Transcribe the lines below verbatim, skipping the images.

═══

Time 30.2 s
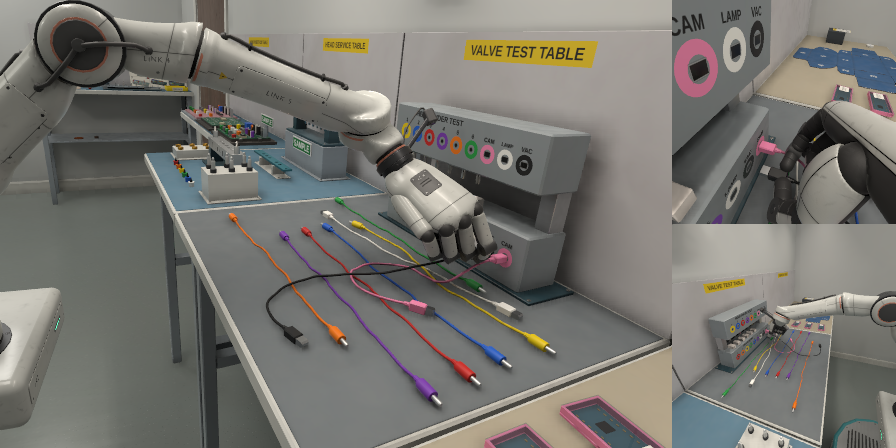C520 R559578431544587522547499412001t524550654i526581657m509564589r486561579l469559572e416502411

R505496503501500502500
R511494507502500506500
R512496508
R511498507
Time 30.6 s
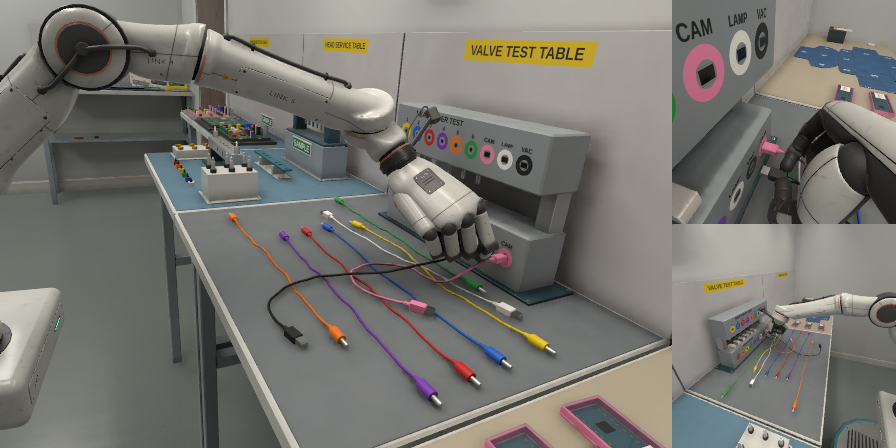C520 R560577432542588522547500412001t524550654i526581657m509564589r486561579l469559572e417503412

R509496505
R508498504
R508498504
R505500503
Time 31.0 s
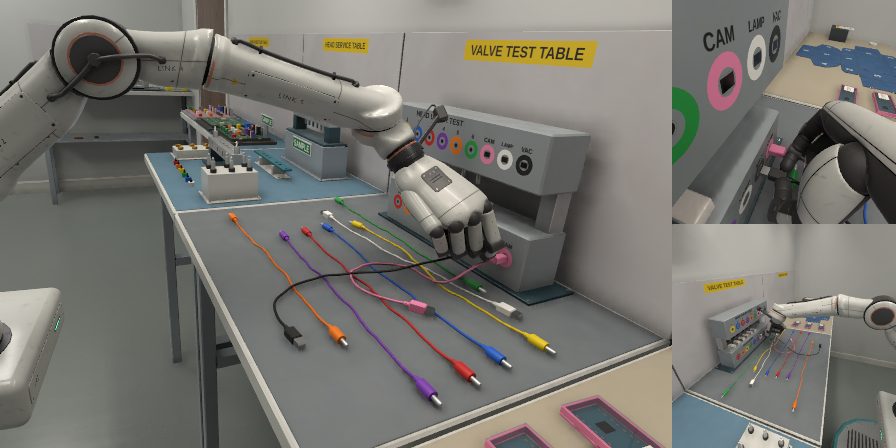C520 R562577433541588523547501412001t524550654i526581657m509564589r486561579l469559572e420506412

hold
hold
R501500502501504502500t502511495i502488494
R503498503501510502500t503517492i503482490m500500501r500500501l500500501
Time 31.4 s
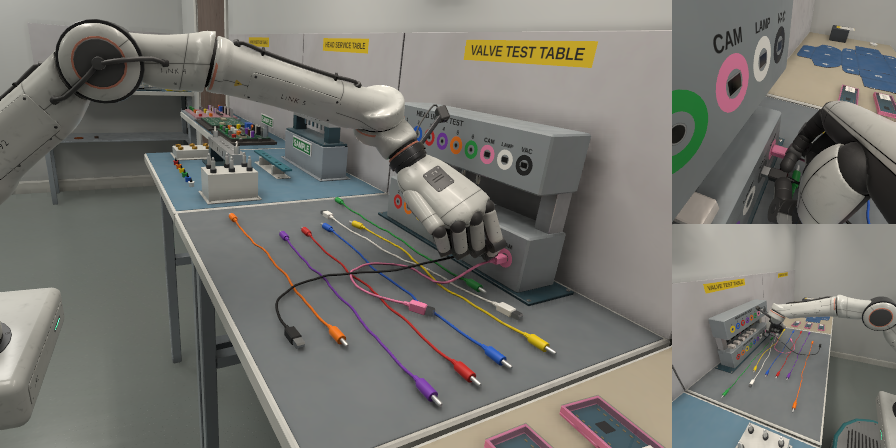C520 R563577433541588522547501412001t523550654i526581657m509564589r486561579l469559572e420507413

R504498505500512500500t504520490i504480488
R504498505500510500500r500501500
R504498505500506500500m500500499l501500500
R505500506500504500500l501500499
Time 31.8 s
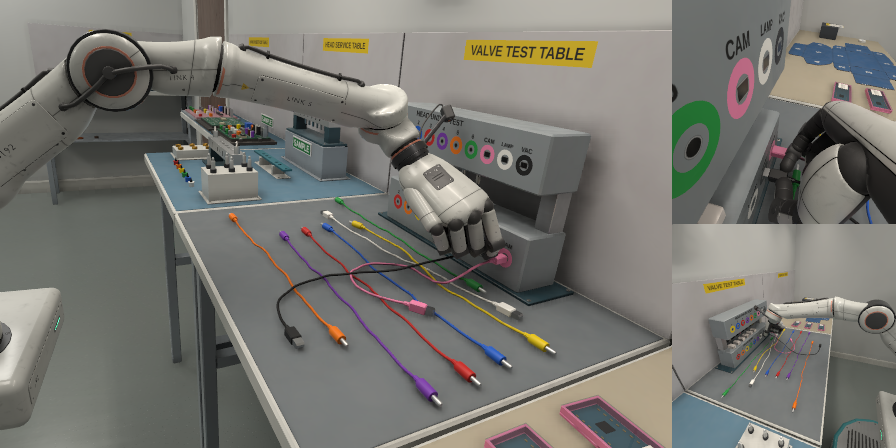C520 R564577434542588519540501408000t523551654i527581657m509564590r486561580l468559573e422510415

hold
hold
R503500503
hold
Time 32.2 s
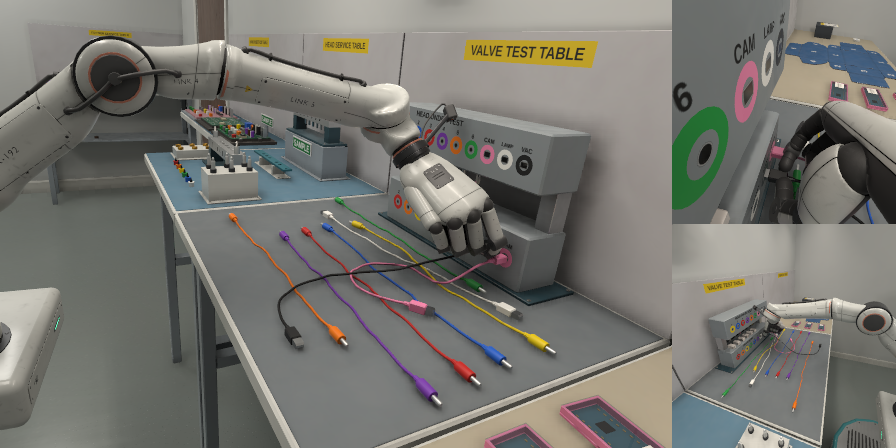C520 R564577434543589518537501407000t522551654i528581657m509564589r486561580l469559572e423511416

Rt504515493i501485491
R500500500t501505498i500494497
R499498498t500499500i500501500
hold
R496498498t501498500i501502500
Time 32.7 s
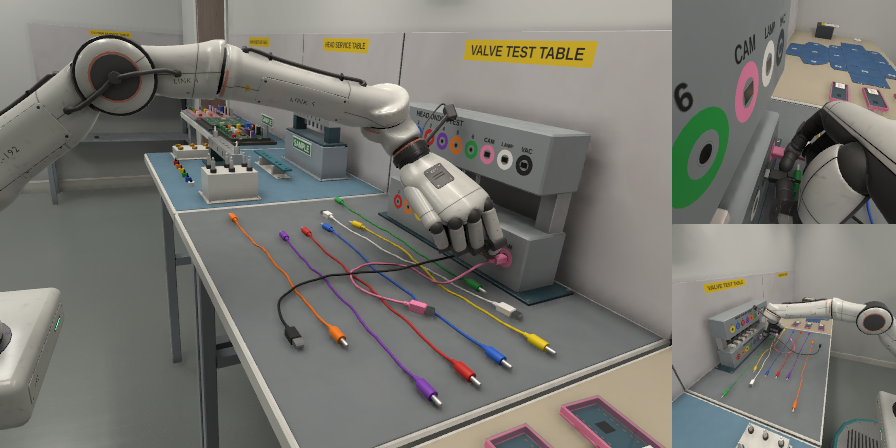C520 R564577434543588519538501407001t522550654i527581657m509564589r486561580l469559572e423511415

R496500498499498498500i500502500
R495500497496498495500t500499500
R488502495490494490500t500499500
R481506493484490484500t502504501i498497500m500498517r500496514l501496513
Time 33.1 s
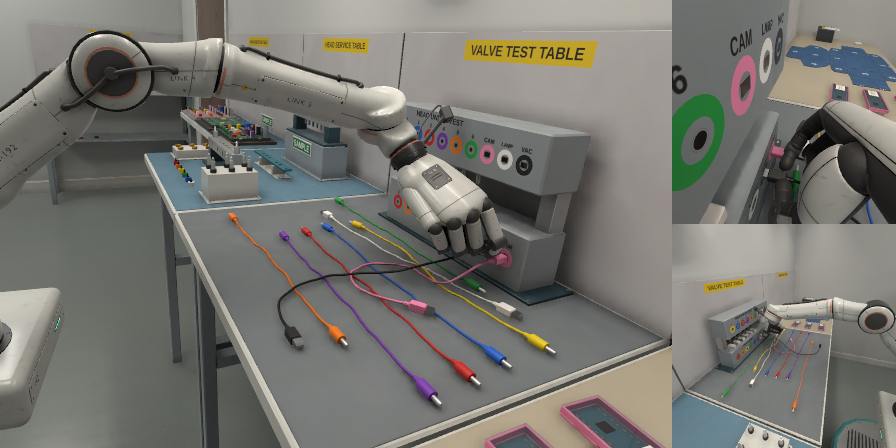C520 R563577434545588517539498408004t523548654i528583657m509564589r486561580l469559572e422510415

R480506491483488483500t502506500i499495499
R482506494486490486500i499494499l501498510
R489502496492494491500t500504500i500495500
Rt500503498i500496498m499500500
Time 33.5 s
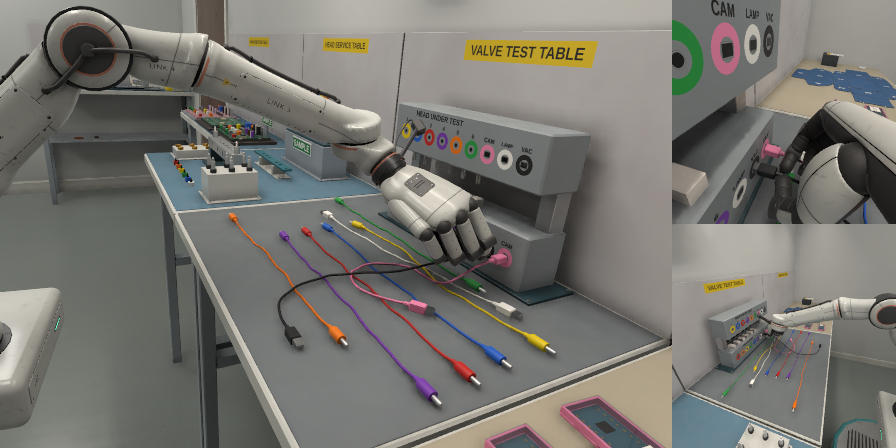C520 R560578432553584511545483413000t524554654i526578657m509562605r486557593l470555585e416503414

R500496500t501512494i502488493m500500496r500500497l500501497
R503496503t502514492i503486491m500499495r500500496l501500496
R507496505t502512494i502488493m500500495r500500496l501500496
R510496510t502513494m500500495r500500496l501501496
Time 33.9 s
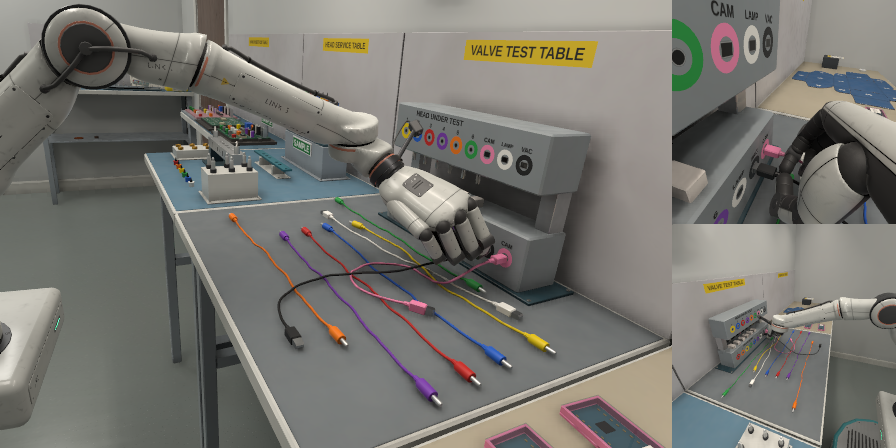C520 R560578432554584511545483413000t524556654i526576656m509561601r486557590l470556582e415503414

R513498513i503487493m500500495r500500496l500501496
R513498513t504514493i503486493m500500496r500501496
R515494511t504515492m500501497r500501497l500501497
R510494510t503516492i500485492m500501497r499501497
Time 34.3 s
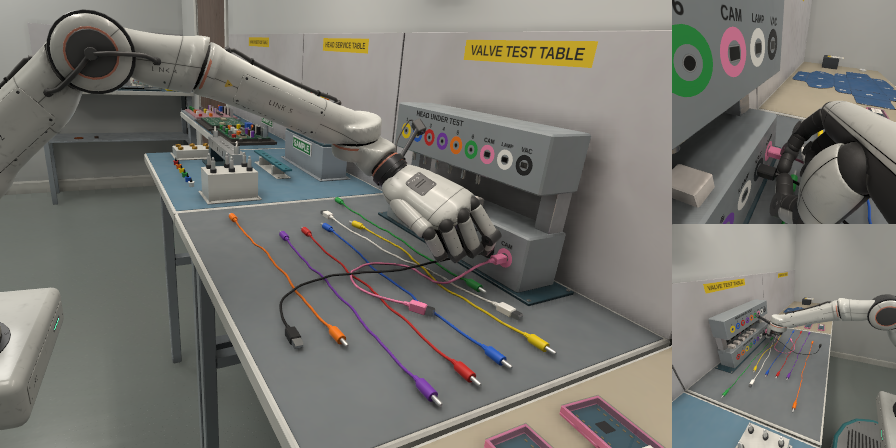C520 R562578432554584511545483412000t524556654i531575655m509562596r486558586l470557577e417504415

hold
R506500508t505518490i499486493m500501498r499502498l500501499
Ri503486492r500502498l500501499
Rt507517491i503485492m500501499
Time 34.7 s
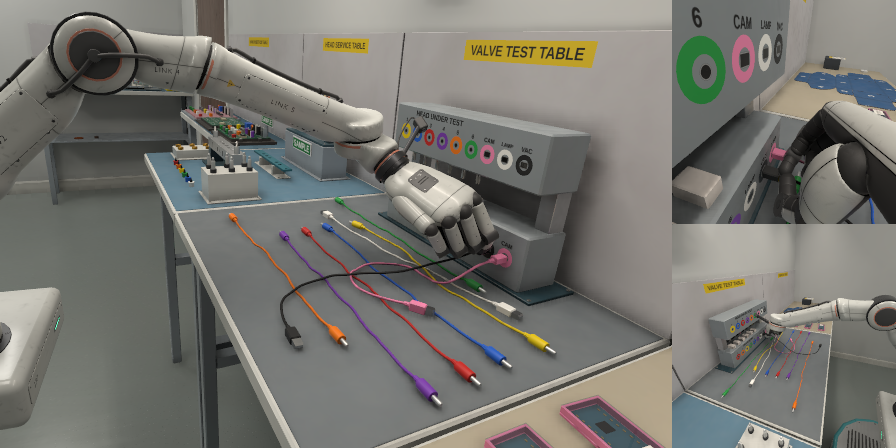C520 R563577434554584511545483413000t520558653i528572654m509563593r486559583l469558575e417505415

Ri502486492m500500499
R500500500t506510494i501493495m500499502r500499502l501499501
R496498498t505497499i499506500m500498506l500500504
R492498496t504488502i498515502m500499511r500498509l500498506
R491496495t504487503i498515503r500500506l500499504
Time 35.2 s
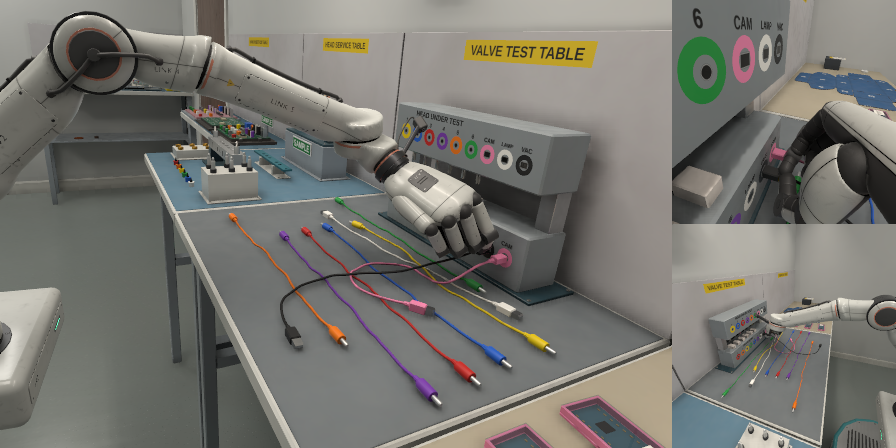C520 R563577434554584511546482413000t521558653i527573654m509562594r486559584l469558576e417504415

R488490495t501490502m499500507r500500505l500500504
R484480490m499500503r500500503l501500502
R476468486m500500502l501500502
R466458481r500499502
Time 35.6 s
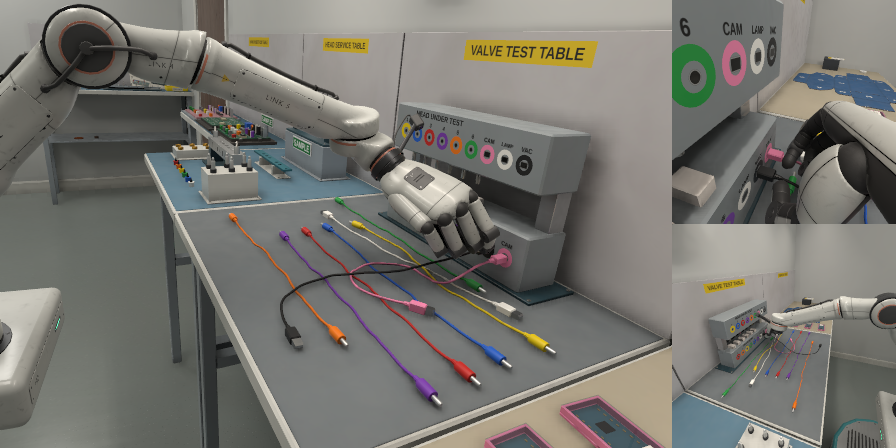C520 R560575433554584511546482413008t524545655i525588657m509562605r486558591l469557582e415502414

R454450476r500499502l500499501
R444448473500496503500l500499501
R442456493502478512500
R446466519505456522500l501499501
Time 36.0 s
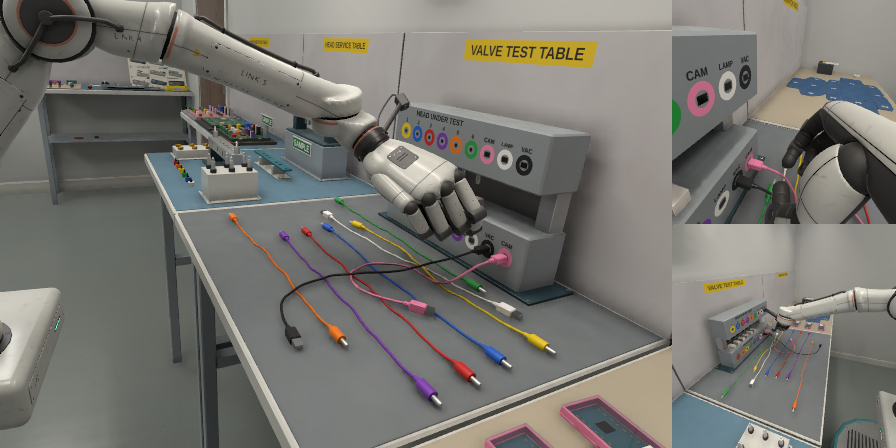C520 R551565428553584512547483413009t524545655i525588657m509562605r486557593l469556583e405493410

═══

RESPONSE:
Time 30.2 s
C520 R559578431544587522547499412001t524550654i526581657m509564589r486561579l469559572e416502411

R505496503501500502500
R511494507502500506500
R512496508
R511498507
Time 30.6 s
C520 R560577432542588522547500412001t524550654i526581657m509564589r486561579l469559572e417503412

R509496505
R508498504
R508498504
R505500503
Time 31.0 s
C520 R562577433541588523547501412001t524550654i526581657m509564589r486561579l469559572e420506412

hold
hold
R501500502501504502500t502511495i502488494
R503498503501510502500t503517492i503482490m500500501r500500501l500500501
Time 31.4 s
C520 R563577433541588522547501412001t523550654i526581657m509564589r486561579l469559572e420507413

R504498505500512500500t504520490i504480488
R504498505500510500500r500501500
R504498505500506500500m500500499l501500500
R505500506500504500500l501500499
Time 31.8 s
C520 R564577434542588519540501408000t523551654i527581657m509564590r486561580l468559573e422510415

hold
hold
R503500503
hold
Time 32.2 s
C520 R564577434543589518537501407000t522551654i528581657m509564589r486561580l469559572e423511416

Rt504515493i501485491
R500500500t501505498i500494497
R499498498t500499500i500501500
hold
R496498498t501498500i501502500
Time 32.7 s
C520 R564577434543588519538501407001t522550654i527581657m509564589r486561580l469559572e423511415

R496500498499498498500i500502500
R495500497496498495500t500499500
R488502495490494490500t500499500
R481506493484490484500t502504501i498497500m500498517r500496514l501496513
Time 33.1 s
C520 R563577434545588517539498408004t523548654i528583657m509564589r486561580l469559572e422510415

R480506491483488483500t502506500i499495499
R482506494486490486500i499494499l501498510
R489502496492494491500t500504500i500495500
Rt500503498i500496498m499500500
Time 33.5 s
C520 R560578432553584511545483413000t524554654i526578657m509562605r486557593l470555585e416503414

R500496500t501512494i502488493m500500496r500500497l500501497
R503496503t502514492i503486491m500499495r500500496l501500496
R507496505t502512494i502488493m500500495r500500496l501500496
R510496510t502513494m500500495r500500496l501501496
Time 33.9 s
C520 R560578432554584511545483413000t524556654i526576656m509561601r486557590l470556582e415503414

R513498513i503487493m500500495r500500496l500501496
R513498513t504514493i503486493m500500496r500501496
R515494511t504515492m500501497r500501497l500501497
R510494510t503516492i500485492m500501497r499501497
Time 34.3 s
C520 R562578432554584511545483412000t524556654i531575655m509562596r486558586l470557577e417504415

hold
R506500508t505518490i499486493m500501498r499502498l500501499
Ri503486492r500502498l500501499
Rt507517491i503485492m500501499
Time 34.7 s
C520 R563577434554584511545483413000t520558653i528572654m509563593r486559583l469558575e417505415

Ri502486492m500500499
R500500500t506510494i501493495m500499502r500499502l501499501
R496498498t505497499i499506500m500498506l500500504
R492498496t504488502i498515502m500499511r500498509l500498506
R491496495t504487503i498515503r500500506l500499504
Time 35.2 s
C520 R563577434554584511546482413000t521558653i527573654m509562594r486559584l469558576e417504415

R488490495t501490502m499500507r500500505l500500504
R484480490m499500503r500500503l501500502
R476468486m500500502l501500502
R466458481r500499502
Time 35.6 s
C520 R560575433554584511546482413008t524545655i525588657m509562605r486558591l469557582e415502414

R454450476r500499502l500499501
R444448473500496503500l500499501
R442456493502478512500
R446466519505456522500l501499501
Time 36.0 s
C520 R551565428553584512547483413009t524545655i525588657m509562605r486557593l469556583e405493410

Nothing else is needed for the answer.